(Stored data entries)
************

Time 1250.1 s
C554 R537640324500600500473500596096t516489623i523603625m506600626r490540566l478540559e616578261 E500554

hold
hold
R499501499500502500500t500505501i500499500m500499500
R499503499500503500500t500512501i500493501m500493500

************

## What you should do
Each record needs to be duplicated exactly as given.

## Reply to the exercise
Time 1250.1 s
C554 R537640324500600500473500596096t516489623i523603625m506600626r490540566l478540559e616578261 E500554

hold
hold
R499501499500502500500t500505501i500499500m500499500
R499503499500503500500t500512501i500493501m500493500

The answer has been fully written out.